Aeropuerto como no- lugar

Varado en la nada.

Nuevamente me encuentro en este territorio extraño que algún antropólogo llamó no lugar. Podría ser Ciudad del Cabo, o Buenos Aires, o quizá Lucerna y aun así siento el vacío infinito de estar varado en la nada. Así son para mí los aeropuertos, lugares sin identidad en los que personas anónimas, sin pasado y sin futuro,  deambulan hacia un destino incierto de eterno presente, con sus equipajes abarrotados de objetos inútiles y sus almas vacías de humanidad. Si, ellos y yo tenemos algo en común: la falsa certeza de que estamos ubicados en el mejor de los mundos y la oculta vergüenza de haber perdido el lugar en el que éramos reconocidos como similares, como próximos. Vivimos en una realidad  que se ha  salido de su propio eje y adoramos con  inaudito fanatismo al Dios del dinero, al que le rezamos todos los días para que el goce de comprar ilusiones se prolongue para siempre.
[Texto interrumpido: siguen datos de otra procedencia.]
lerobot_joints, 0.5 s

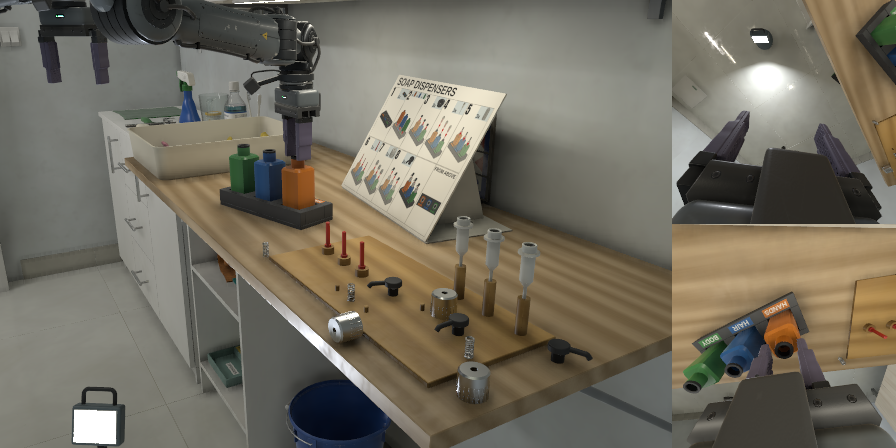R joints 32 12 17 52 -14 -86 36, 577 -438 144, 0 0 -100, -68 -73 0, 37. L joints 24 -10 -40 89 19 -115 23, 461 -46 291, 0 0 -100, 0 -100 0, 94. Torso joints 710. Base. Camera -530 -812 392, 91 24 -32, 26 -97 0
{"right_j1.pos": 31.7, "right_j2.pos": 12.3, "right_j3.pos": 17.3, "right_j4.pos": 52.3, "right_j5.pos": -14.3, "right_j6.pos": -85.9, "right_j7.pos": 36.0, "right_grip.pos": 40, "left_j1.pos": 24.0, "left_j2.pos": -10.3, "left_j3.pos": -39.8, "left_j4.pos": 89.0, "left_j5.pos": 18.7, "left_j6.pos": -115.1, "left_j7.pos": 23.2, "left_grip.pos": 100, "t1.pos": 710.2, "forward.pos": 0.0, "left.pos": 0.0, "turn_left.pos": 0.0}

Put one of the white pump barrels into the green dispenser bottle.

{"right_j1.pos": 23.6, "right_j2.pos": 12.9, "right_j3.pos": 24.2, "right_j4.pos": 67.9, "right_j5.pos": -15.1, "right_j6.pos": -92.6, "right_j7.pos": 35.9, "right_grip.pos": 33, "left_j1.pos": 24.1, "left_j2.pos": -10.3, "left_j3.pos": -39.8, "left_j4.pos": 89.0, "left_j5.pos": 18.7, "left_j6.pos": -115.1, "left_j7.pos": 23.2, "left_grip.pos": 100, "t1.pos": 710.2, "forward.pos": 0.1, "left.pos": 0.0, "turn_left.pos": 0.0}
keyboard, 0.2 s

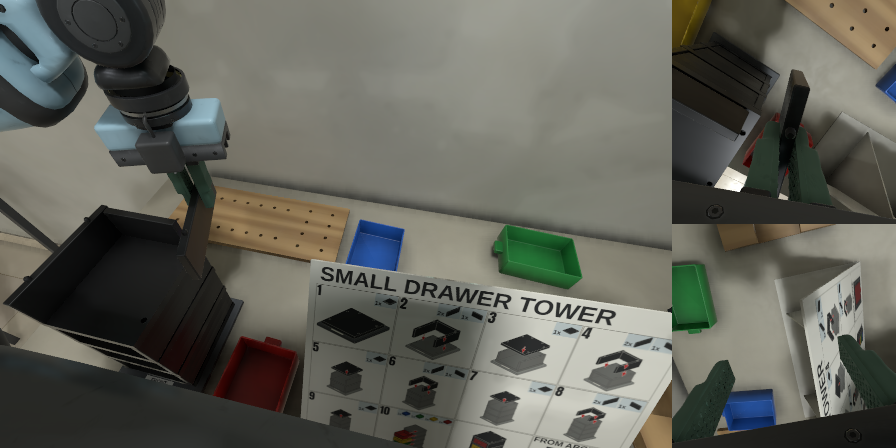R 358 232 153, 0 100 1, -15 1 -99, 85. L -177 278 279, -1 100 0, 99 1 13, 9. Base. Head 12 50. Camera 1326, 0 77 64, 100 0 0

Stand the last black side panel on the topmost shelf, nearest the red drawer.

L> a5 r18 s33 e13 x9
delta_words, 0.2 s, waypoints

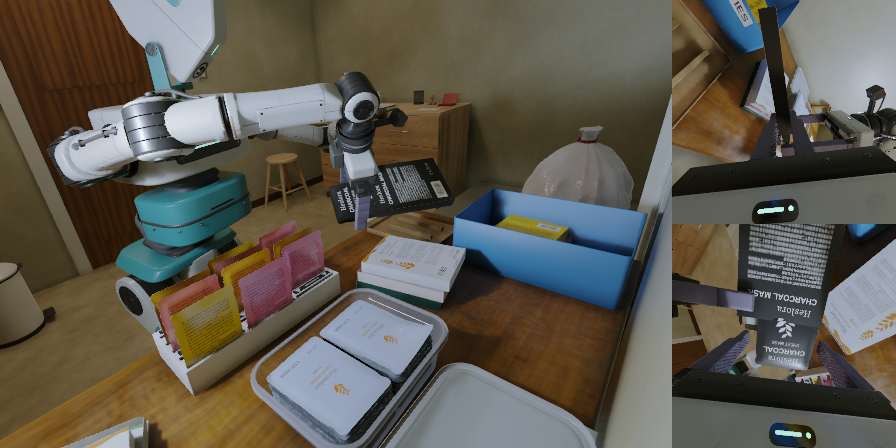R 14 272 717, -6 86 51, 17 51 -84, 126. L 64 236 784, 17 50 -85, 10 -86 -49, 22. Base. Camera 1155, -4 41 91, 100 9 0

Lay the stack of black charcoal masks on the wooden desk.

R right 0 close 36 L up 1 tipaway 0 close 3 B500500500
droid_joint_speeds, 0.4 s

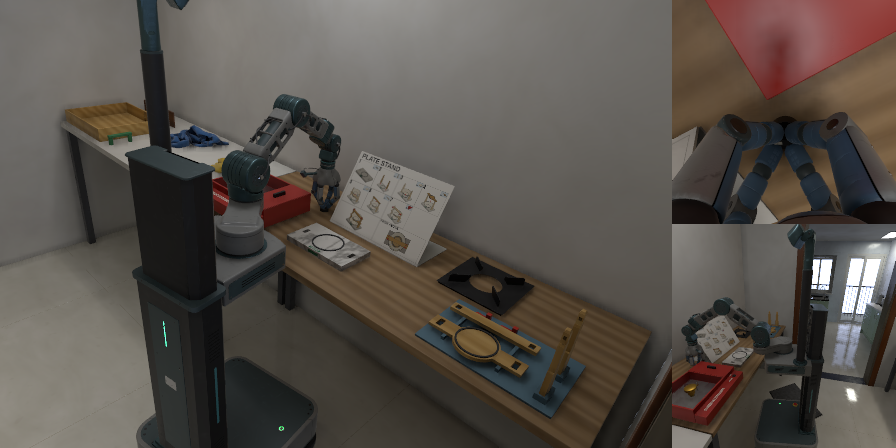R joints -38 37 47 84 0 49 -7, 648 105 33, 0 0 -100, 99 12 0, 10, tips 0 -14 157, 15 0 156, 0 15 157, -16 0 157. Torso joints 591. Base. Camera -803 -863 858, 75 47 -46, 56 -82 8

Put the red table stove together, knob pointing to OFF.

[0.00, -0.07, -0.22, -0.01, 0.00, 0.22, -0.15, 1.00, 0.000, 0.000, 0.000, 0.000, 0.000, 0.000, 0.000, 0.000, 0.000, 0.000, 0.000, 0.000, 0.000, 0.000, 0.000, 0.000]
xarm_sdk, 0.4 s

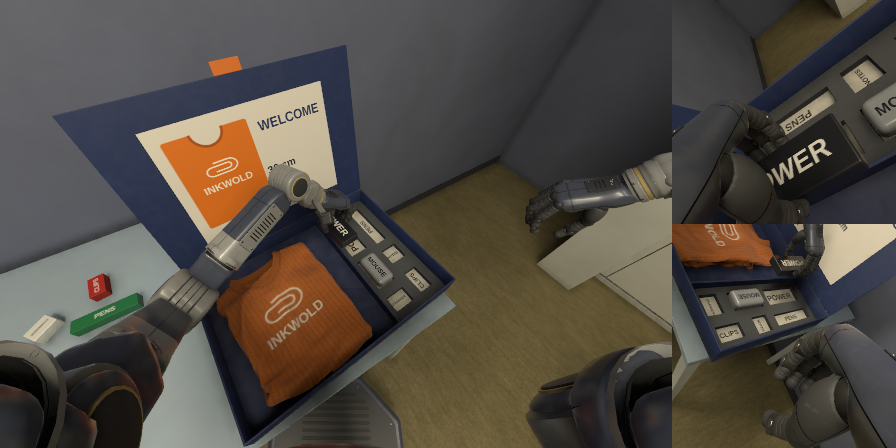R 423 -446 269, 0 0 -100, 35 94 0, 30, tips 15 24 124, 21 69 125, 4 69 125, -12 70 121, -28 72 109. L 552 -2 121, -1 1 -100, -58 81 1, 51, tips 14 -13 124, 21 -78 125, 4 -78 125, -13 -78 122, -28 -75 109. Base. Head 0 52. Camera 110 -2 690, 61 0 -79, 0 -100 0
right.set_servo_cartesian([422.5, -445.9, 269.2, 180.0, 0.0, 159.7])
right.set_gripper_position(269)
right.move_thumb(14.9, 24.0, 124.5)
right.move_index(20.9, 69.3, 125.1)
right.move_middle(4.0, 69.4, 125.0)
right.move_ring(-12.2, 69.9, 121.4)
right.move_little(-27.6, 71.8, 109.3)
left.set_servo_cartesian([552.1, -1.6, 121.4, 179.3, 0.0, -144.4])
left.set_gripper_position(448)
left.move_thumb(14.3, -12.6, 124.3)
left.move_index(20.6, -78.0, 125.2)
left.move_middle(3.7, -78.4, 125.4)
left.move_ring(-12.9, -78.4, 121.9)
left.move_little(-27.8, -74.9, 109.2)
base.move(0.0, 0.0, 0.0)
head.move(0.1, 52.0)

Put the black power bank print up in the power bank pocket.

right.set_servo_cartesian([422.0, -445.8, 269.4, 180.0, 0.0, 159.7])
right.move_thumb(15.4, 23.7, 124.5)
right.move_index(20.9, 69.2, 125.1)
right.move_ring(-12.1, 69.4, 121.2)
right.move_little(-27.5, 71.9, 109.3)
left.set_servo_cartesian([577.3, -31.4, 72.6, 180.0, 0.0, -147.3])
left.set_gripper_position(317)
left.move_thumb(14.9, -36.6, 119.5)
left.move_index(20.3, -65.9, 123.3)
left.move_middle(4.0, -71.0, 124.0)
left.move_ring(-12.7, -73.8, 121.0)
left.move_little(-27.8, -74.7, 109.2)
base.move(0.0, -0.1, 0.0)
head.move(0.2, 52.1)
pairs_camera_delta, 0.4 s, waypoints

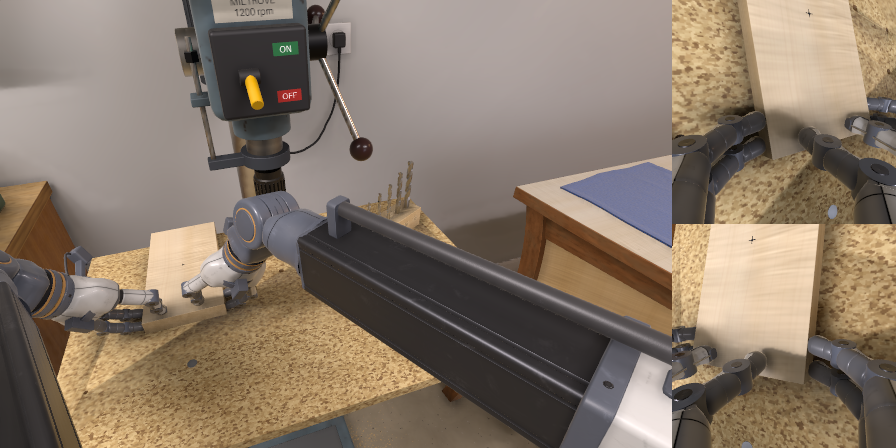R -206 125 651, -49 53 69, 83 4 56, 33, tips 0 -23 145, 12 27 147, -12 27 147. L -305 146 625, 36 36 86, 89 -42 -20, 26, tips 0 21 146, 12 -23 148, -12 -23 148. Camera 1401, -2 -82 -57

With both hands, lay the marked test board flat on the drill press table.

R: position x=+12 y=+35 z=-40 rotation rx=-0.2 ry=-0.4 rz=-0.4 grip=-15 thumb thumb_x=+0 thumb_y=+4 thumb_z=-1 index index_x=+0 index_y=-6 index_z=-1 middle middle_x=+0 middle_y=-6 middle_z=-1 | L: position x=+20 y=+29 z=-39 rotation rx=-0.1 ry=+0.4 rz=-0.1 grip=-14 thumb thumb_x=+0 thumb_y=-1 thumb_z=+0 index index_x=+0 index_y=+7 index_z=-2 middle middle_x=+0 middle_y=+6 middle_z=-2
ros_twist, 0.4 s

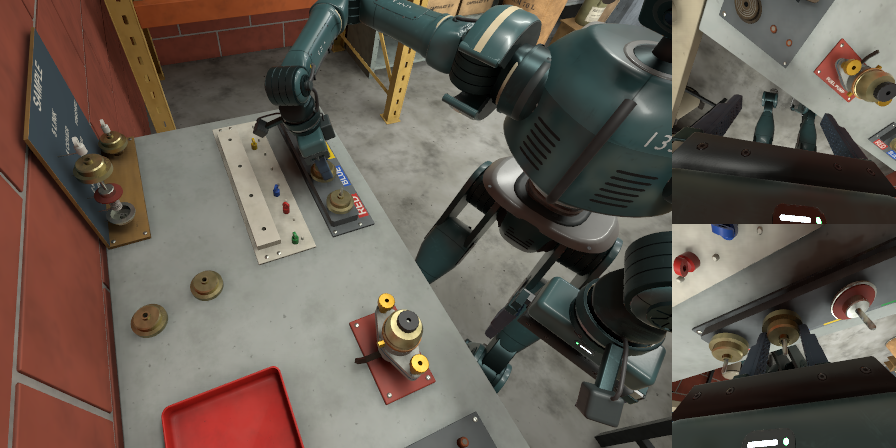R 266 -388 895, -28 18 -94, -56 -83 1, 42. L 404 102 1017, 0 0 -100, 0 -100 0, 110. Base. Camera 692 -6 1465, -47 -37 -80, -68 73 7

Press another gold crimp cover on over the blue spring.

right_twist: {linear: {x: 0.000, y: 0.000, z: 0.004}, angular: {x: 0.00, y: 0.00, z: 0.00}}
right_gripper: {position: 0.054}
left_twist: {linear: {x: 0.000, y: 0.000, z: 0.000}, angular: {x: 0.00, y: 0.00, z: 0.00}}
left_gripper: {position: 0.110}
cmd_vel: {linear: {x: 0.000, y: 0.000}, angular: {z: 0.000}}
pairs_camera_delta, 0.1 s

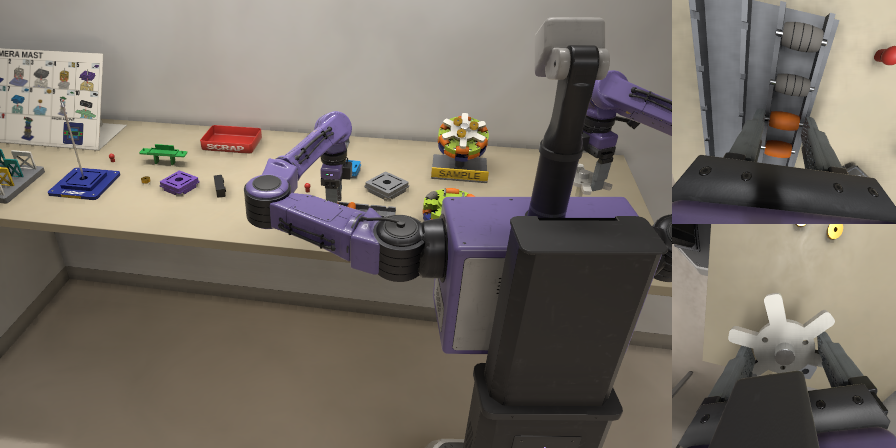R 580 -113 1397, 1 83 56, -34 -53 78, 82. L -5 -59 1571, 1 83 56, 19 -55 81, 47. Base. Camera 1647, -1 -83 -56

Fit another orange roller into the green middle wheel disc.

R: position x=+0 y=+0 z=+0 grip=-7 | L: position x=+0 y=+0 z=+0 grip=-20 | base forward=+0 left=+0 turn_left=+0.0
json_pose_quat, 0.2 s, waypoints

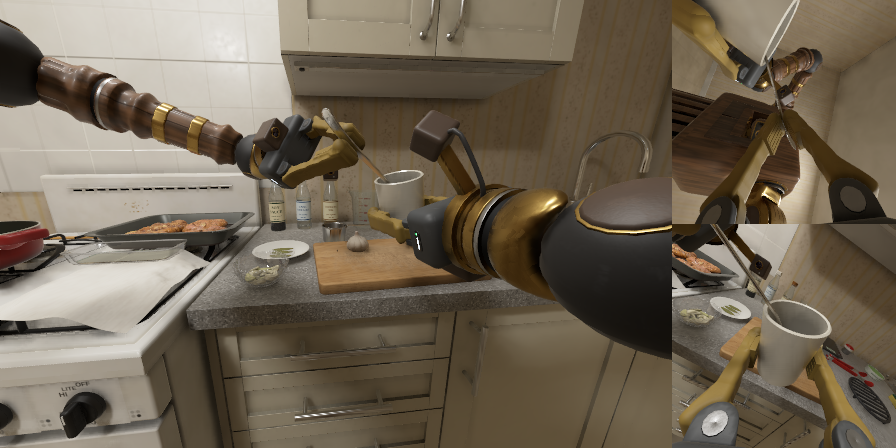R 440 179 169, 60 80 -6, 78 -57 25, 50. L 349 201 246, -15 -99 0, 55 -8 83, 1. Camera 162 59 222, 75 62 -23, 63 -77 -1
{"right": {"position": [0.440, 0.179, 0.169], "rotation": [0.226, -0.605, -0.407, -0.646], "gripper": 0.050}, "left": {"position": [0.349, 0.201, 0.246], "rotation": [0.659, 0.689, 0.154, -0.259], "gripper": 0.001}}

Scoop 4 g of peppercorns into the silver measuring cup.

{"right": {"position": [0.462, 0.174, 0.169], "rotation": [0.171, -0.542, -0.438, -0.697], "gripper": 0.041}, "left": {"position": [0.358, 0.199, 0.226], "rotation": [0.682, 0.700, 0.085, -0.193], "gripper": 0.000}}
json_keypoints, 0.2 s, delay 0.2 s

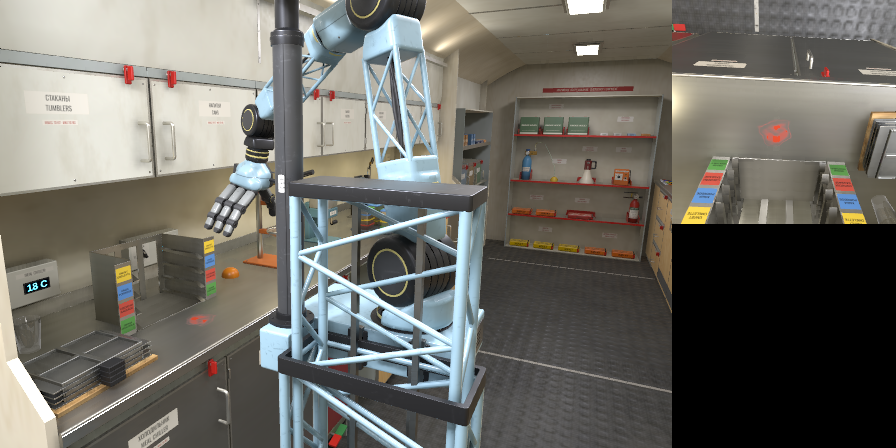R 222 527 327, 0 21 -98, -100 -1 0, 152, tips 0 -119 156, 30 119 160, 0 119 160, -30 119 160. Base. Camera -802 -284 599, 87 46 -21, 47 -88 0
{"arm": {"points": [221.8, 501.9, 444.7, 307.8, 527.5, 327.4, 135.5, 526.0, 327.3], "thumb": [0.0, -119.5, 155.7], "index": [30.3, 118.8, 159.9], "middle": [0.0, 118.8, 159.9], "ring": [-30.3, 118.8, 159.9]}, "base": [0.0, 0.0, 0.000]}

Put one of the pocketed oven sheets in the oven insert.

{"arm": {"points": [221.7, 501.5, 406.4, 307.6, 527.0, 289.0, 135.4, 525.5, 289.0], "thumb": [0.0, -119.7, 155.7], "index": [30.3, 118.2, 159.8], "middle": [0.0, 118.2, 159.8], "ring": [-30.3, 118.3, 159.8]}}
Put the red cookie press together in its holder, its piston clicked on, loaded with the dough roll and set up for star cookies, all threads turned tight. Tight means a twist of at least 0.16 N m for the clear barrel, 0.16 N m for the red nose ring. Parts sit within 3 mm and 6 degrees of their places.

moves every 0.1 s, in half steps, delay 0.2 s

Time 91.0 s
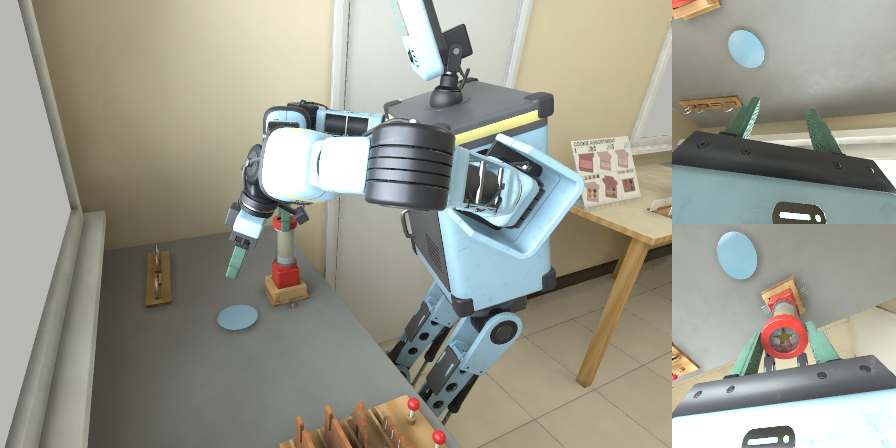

Allí, en ese espacio paradójico lugar- no lugar de variopinta monotonía, mientras espero que habiliten la ventanilla de la aerolínea que me llevará a algún sitio del planeta ella aparece y su brillo me ilumina. Me pregunto qué es lo que la hace sobresalir de la trivial marea humana, como un promontorio que rompe la armonía del oleaje marino. Y la deseo.

Voy a la ventanilla y entrego mi pasaje y pasaporte, no sin dejar de mirarla de soslayo para no perderla de vista pero se me acerca por detrás y desorientada me pregunta por una aerolínea y el destino. Es el mismo que el mío y siento que no existen las casualidades, sino situaciones a las que Jung denominó hechos sincrónicos, mi deseo produce una situación real.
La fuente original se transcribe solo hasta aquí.